All of lore.kernel.org
 help / color / mirror / Atom feed
From: Hao Ge <hao.ge@linux.dev>
To: Andrew Morton <akpm@linux-foundation.org>,
	Suren Baghdasaryan <surenb@google.com>
Cc: Kent Overstreet <kent.overstreet@linux.dev>,
	Shuah Khan <skhan@linuxfoundation.org>,
	Jonathan Corbet <corbet@lwn.net>,
	linux-doc@vger.kernel.org, linux-kernel@vger.kernel.org,
	linux-mm@kvack.org, Sourav Panda <souravpanda@google.com>,
	Abhishek Bapat <abhishekbapat@google.com>
Subject: Re: [PATCH v2 0/6] alloc_tag: introduce IOCTL-based filtering for MAP
Date: Mon, 25 May 2026 15:32:20 +0800	[thread overview]
Message-ID: <4ae038f0-cc33-4a60-b59b-ae86bb541735@linux.dev> (raw)
In-Reply-To: <20260522131108.f972659717367c67082f3766@linux-foundation.org>

Hi Andrew and Suren


On 2026/5/23 04:11, Andrew Morton wrote:
> On Fri, 22 May 2026 17:45:32 +0000 Abhishek Bapat <abhishekbapat@google.com> wrote:
>
>> Currently, memory allocation profiling data is primarily exposed through
>> /proc/allocinfo.

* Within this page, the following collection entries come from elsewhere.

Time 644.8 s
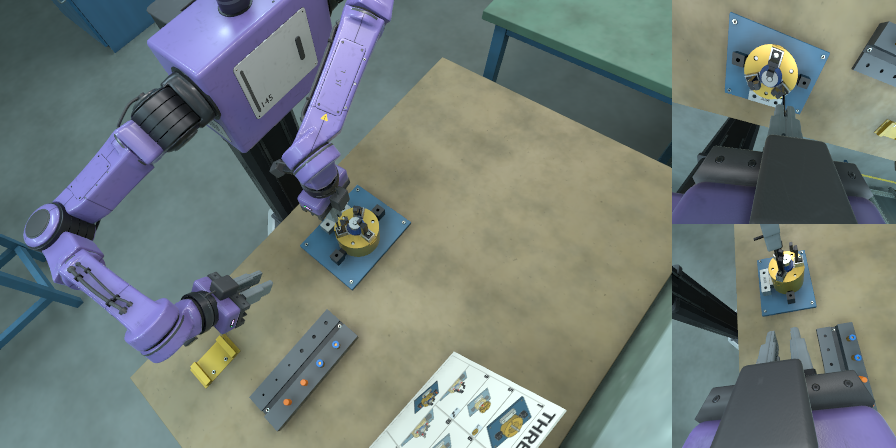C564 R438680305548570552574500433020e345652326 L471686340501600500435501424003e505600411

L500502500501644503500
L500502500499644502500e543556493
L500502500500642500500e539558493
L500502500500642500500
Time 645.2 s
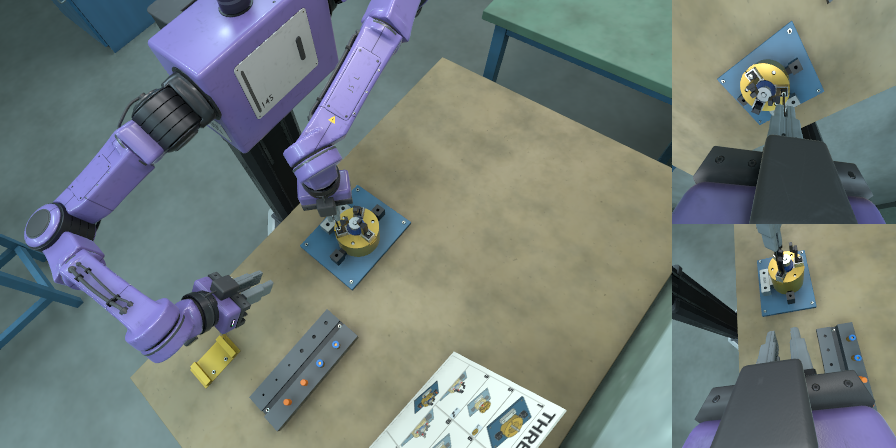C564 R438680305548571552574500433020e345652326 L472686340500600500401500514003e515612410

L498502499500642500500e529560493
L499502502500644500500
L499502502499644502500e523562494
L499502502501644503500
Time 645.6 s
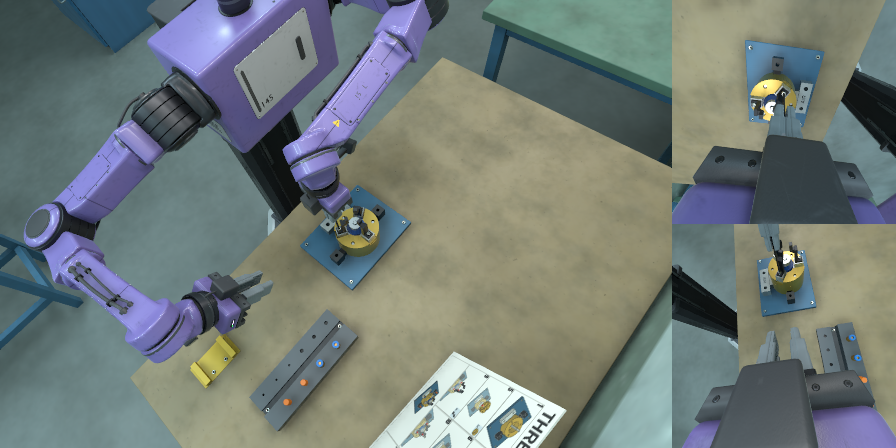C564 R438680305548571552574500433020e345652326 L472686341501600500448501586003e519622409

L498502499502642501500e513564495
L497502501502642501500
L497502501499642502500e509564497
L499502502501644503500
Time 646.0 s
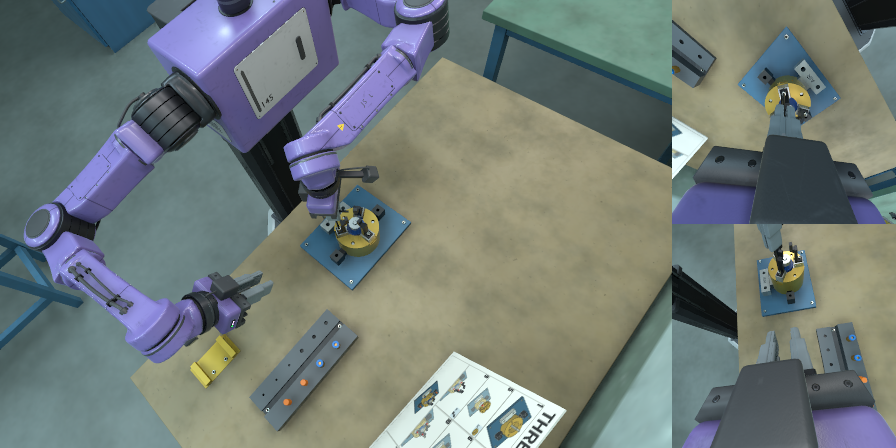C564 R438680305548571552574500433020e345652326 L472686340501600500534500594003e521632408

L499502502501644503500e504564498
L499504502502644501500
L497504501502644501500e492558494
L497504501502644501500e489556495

While useful for manual inspection, this text-based
>> interface poses challenges for production monitoring and large-scale
>> analysis:
>>
>> 1. Userspace must parse large amounts of text to extract specific
>> fields.
>> 2. To find specific tags, userspace must read the entire dataset,
>> requiring many context switches and high data copying.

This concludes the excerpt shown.